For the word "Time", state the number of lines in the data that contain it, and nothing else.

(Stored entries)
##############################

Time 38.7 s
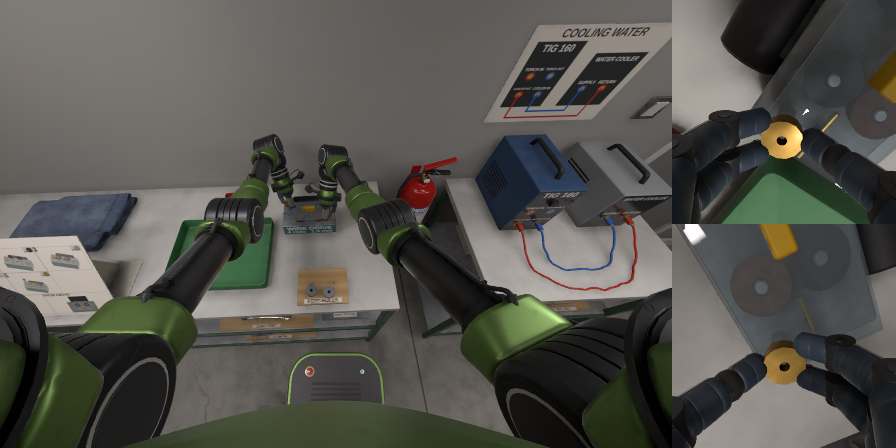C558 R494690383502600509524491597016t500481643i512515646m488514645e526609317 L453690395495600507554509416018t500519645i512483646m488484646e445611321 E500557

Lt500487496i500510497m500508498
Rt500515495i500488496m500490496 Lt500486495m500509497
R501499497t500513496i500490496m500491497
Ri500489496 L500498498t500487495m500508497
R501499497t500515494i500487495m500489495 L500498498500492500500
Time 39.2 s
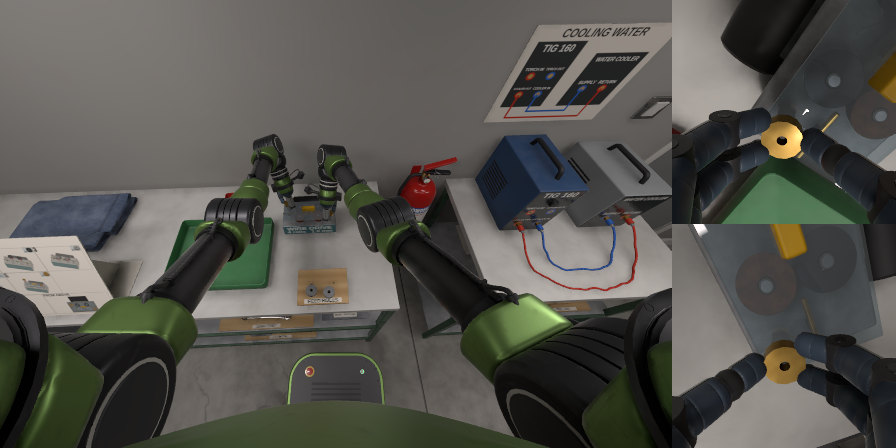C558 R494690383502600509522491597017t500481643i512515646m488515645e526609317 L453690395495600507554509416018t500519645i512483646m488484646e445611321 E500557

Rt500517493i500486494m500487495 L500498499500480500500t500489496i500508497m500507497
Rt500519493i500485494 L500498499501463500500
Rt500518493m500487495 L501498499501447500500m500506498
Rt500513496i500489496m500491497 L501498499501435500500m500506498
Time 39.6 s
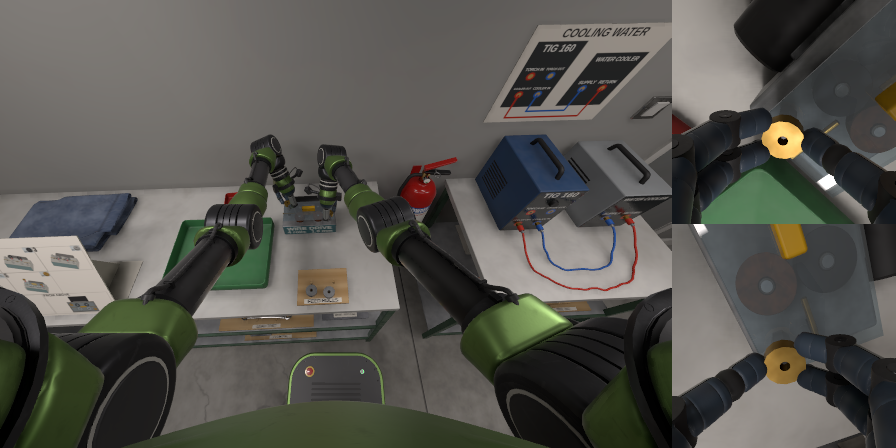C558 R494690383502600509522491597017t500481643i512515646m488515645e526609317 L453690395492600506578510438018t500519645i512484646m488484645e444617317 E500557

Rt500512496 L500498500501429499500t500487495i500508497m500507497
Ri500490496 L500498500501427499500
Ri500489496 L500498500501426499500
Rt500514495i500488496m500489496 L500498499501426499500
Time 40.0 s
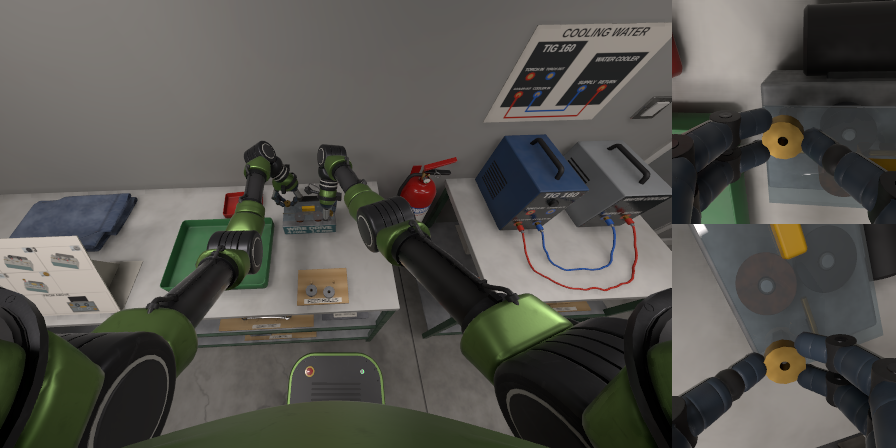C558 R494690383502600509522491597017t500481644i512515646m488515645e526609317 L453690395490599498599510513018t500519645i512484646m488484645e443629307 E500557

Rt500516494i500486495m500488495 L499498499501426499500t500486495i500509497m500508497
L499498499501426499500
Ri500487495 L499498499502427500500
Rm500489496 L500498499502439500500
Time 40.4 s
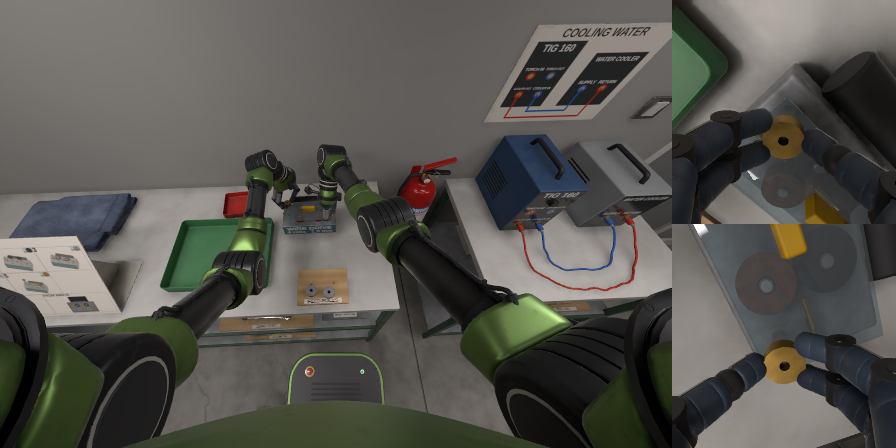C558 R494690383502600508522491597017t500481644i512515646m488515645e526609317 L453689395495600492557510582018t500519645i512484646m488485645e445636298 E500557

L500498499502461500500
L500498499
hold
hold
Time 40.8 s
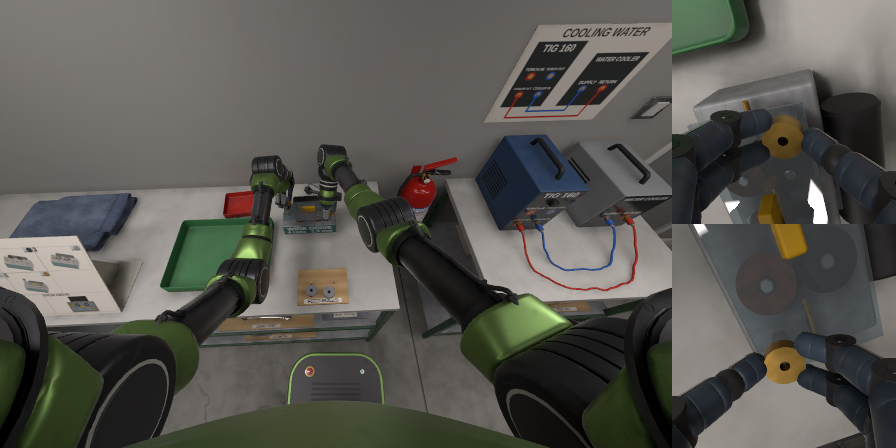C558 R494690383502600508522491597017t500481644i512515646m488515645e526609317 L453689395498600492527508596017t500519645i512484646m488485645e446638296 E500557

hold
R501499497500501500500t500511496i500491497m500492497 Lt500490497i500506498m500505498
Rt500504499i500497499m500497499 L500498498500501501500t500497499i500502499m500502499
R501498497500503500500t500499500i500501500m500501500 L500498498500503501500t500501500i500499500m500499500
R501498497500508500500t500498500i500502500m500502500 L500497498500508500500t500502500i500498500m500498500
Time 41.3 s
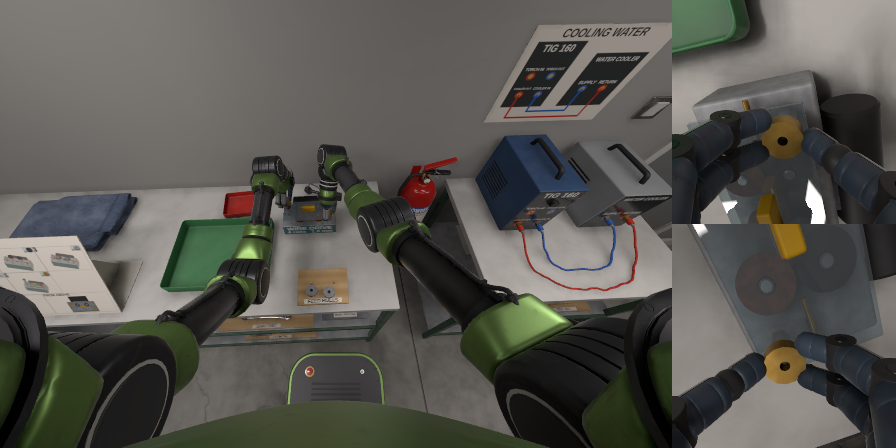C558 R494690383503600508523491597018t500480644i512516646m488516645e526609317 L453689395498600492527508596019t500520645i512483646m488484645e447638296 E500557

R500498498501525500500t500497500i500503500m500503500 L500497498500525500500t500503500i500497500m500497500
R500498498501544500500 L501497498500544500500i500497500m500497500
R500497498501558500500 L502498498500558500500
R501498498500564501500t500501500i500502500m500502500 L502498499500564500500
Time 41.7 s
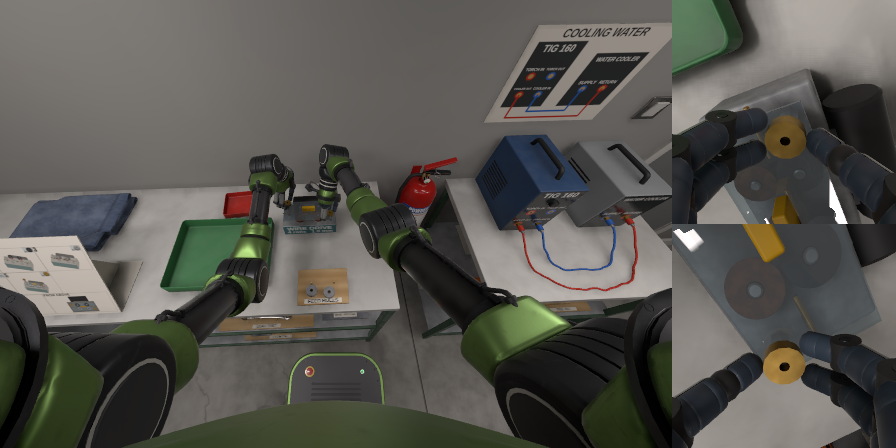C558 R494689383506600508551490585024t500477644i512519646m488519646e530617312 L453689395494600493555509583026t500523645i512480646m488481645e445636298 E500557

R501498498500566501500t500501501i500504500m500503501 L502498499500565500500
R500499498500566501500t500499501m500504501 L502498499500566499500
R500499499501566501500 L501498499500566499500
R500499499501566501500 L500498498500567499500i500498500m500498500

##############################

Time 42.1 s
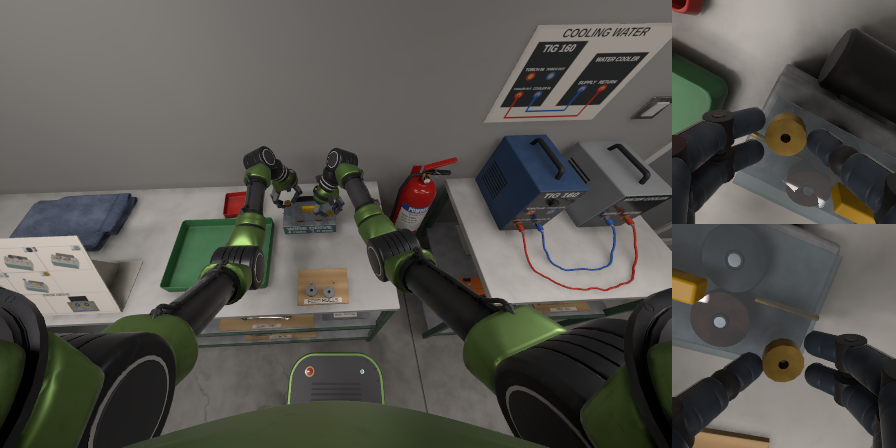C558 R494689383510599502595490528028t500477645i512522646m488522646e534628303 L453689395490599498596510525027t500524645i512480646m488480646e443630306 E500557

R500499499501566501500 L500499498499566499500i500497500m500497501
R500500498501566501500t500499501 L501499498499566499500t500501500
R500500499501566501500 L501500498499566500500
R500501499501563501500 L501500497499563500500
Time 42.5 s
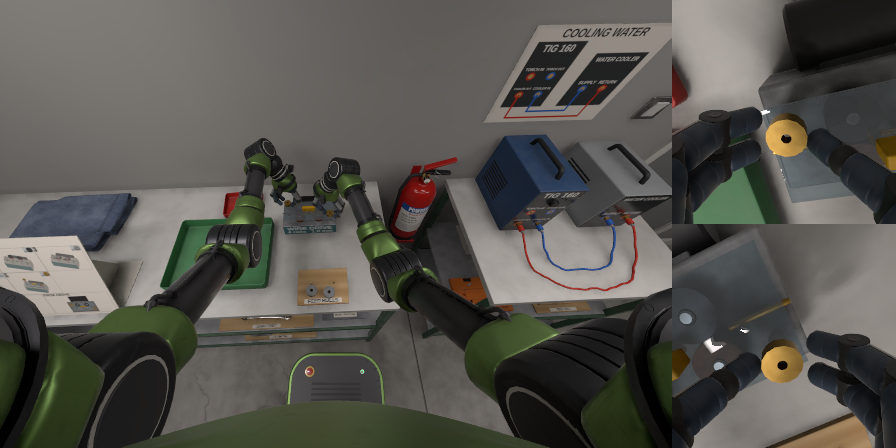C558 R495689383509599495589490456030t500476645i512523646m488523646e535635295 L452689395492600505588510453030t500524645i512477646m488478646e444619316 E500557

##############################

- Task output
10